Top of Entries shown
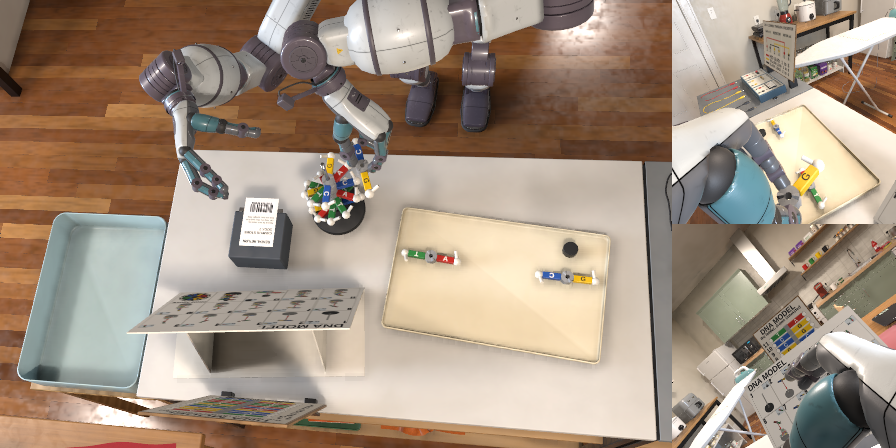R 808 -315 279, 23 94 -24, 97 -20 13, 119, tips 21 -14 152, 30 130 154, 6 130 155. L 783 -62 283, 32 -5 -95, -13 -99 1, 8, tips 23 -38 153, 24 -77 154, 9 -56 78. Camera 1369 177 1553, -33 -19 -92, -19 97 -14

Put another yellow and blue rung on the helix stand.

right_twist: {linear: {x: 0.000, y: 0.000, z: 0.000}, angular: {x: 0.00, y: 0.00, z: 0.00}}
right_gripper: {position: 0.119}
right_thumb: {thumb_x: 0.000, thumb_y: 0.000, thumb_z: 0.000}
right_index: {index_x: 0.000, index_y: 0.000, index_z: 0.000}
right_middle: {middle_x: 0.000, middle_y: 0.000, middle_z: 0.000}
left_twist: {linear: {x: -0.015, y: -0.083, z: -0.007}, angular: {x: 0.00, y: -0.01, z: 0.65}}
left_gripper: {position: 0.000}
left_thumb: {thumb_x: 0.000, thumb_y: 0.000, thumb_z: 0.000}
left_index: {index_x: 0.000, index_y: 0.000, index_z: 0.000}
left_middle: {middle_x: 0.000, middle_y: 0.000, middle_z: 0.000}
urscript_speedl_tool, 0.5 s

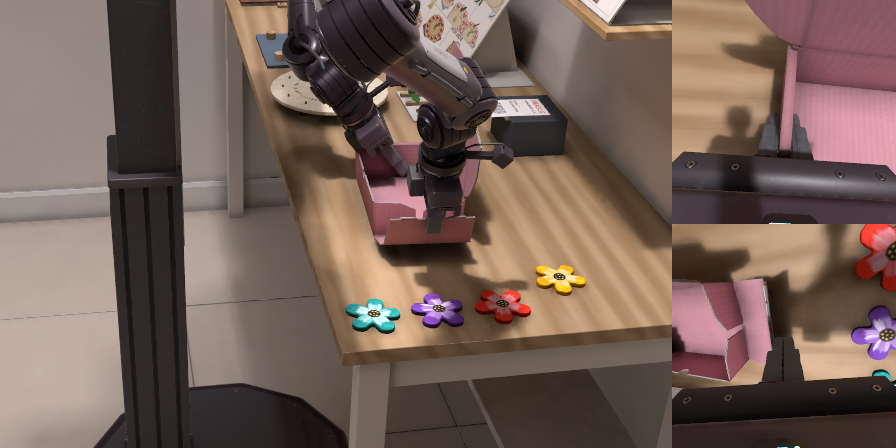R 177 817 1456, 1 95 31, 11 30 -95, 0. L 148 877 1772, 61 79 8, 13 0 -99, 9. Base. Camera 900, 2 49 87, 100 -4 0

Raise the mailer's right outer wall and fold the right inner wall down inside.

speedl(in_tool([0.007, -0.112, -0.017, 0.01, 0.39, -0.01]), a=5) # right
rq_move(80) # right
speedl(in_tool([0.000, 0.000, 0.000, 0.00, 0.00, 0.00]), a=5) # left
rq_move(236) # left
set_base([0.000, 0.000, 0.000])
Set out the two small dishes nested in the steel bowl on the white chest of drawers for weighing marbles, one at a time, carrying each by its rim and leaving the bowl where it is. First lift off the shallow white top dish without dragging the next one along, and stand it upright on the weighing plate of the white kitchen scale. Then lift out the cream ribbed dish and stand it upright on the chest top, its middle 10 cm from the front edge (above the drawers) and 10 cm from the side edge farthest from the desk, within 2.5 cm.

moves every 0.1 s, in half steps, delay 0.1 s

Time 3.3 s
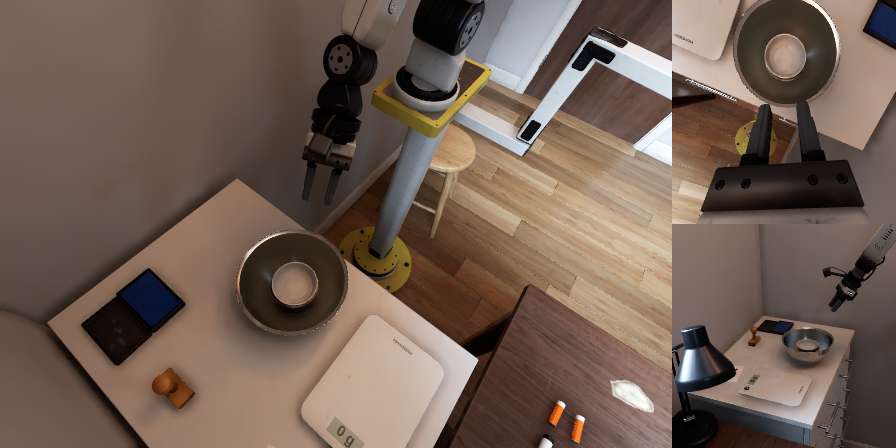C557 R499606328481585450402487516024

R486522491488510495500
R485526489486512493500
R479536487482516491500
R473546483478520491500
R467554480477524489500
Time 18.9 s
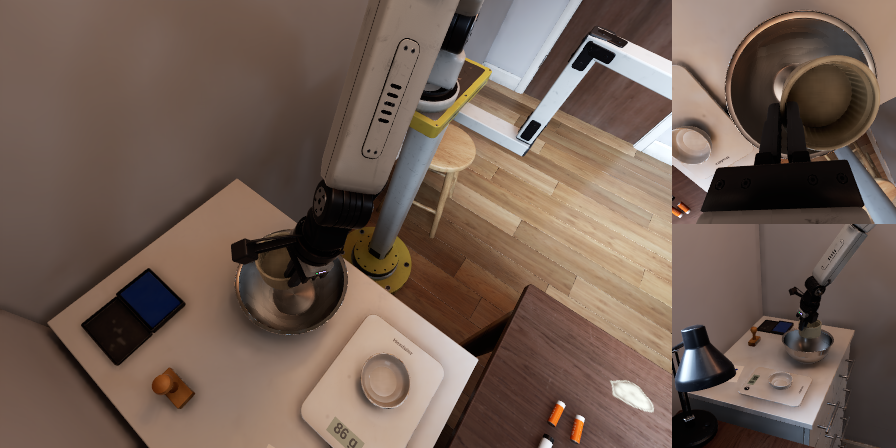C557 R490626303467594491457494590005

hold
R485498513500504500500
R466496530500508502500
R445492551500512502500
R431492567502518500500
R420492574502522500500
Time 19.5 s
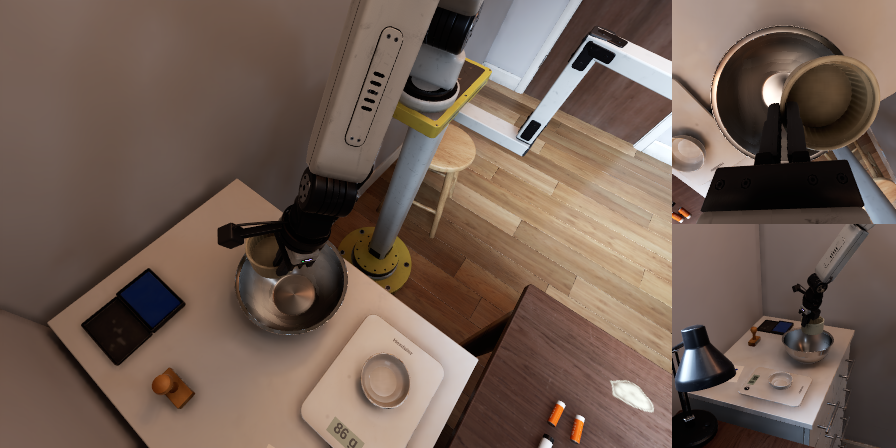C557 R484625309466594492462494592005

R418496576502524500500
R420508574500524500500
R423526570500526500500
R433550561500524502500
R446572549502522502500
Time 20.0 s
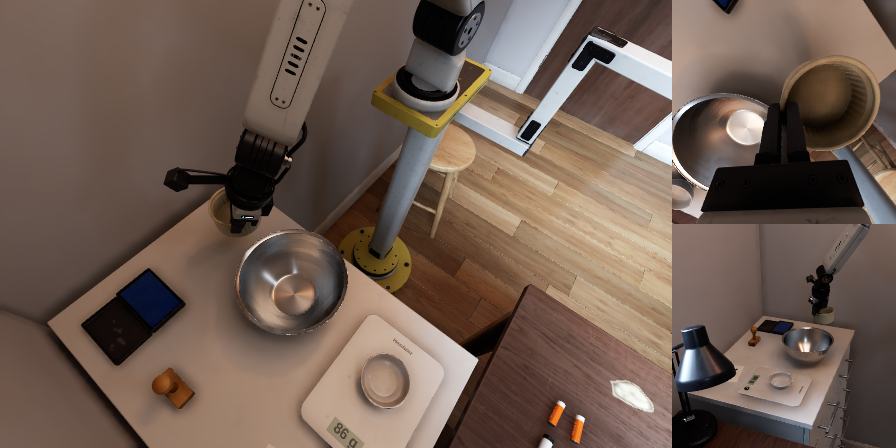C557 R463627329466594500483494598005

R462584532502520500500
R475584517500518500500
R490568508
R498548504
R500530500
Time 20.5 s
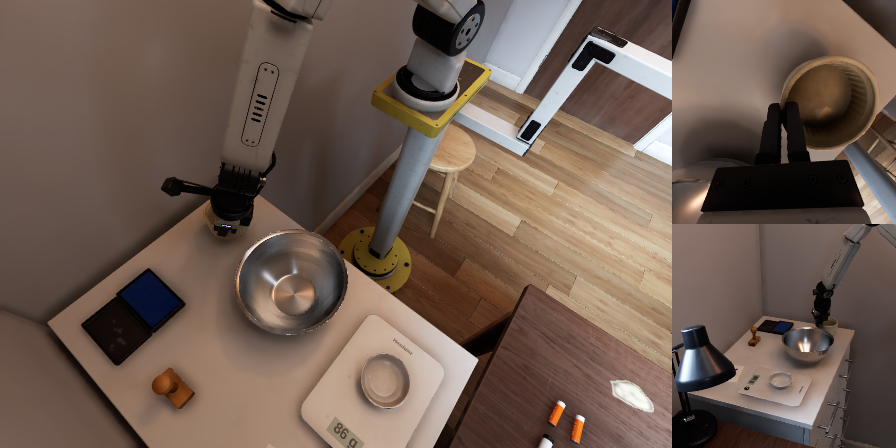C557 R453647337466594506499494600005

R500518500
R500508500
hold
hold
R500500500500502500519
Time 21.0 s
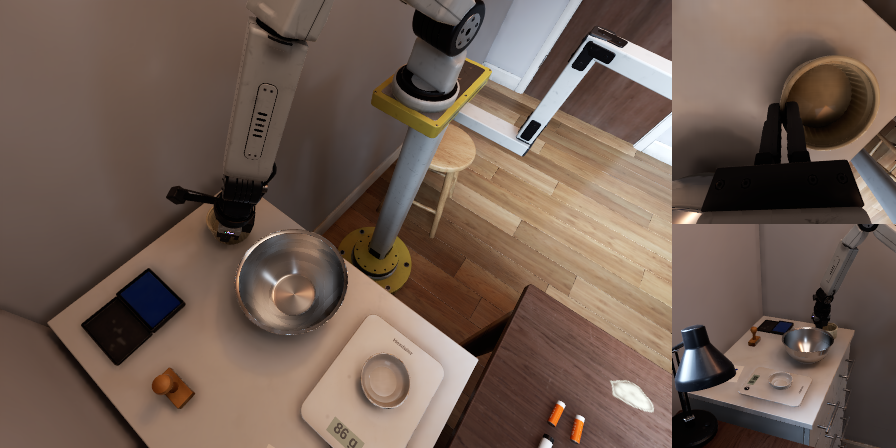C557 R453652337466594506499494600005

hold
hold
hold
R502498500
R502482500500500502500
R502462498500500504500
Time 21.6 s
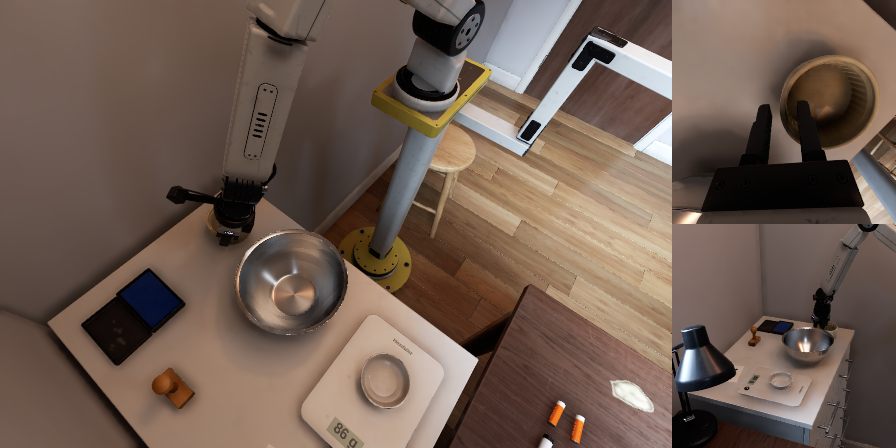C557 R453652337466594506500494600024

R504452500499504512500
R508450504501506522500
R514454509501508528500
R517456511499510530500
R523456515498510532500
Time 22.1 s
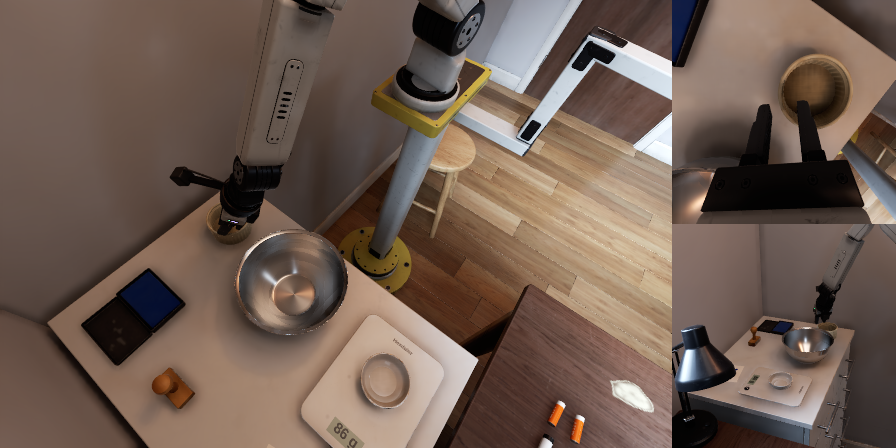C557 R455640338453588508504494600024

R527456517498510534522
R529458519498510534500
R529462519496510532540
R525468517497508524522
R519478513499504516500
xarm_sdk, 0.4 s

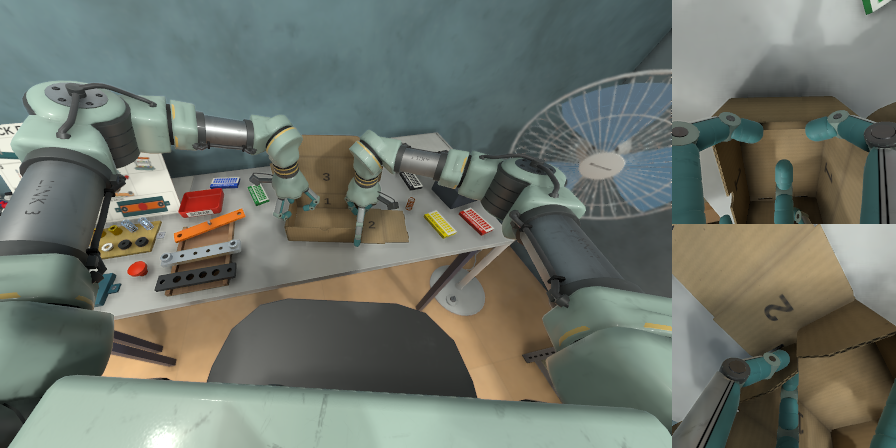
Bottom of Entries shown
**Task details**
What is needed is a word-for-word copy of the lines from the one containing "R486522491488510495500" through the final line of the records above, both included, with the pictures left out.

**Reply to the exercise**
R486522491488510495500
R485526489486512493500
R479536487482516491500
R473546483478520491500
R467554480477524489500
Time 18.9 s
C557 R490626303467594491457494590005

hold
R485498513500504500500
R466496530500508502500
R445492551500512502500
R431492567502518500500
R420492574502522500500
Time 19.5 s
C557 R484625309466594492462494592005

R418496576502524500500
R420508574500524500500
R423526570500526500500
R433550561500524502500
R446572549502522502500
Time 20.0 s
C557 R463627329466594500483494598005

R462584532502520500500
R475584517500518500500
R490568508
R498548504
R500530500
Time 20.5 s
C557 R453647337466594506499494600005

R500518500
R500508500
hold
hold
R500500500500502500519
Time 21.0 s
C557 R453652337466594506499494600005

hold
hold
hold
R502498500
R502482500500500502500
R502462498500500504500
Time 21.6 s
C557 R453652337466594506500494600024

R504452500499504512500
R508450504501506522500
R514454509501508528500
R517456511499510530500
R523456515498510532500
Time 22.1 s
C557 R455640338453588508504494600024

R527456517498510534522
R529458519498510534500
R529462519496510532540
R525468517497508524522
R519478513499504516500
xarm_sdk, 0.4 s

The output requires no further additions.